Handling Thinking Blocks in Your Application

When you receive a response with thinking blocks, you have several options:

Display the thinking: Useful for debugging or educational apps where you want users to see the reasoning.
Summarize the thinking: Use Claude to generate a concise summary of the thinking block before showing it to the user.
Omit the thinking: Only show the final text block to the user.

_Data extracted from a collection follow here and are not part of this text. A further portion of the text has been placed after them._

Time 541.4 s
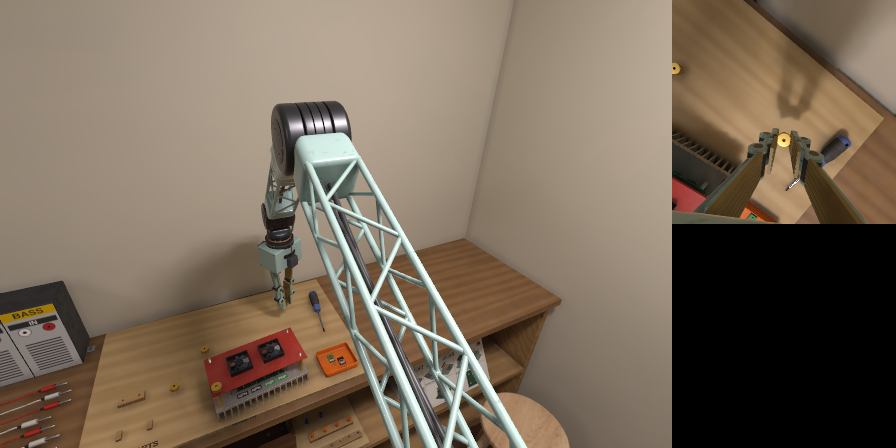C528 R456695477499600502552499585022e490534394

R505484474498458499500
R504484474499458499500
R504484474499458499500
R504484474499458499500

For Claude Mythos Preview, the display behavior is configurable:

response = client.messages.create(
    model="claude-mythos-preview",
    max_tokens=16000,
    thinking={
        "type": "enabled",
        "budget_tokens": 8000,
        "display": "summarized"  # Options: "omitted" (default), "summarized"
    },
    messages=[...]
)

Best Practices

Use adaptive thinking for new projects: It's the future-proof choice and works best with Claude Opus 4.7.
Set effort based on task complexity: Use low for simple Q&A, high for complex reasoning.
Monitor token usage: Thinking tokens count toward your max_tokens limit. Set max_tokens high enough to accommodate both thinking and the final response.
Handle streaming gracefully: When streaming, thinking blocks arrive before text blocks. Ensure your UI can handle this ordering.
Test with different effort levels: Run your prompts with low, medium, and high effort to find the sweet spot between quality and speed.

Key Takeaways

Adaptive thinking with the effort parameter is the recommended way to use extended thinking on Claude Opus 4.7 and newer models.
Manual extended thinking (budget_tokens) is deprecated on Opus 4.6 and Sonnet 4.6, and not supported on Opus 4.7.
The effort parameter accepts low, medium, or high values, giving you fine-grained control over reasoning depth.
Thinking blocks appear before text blocks in the API response; you can display, summarize, or omit them.
Use task budgets and fast mode for advanced control over token usage and latency.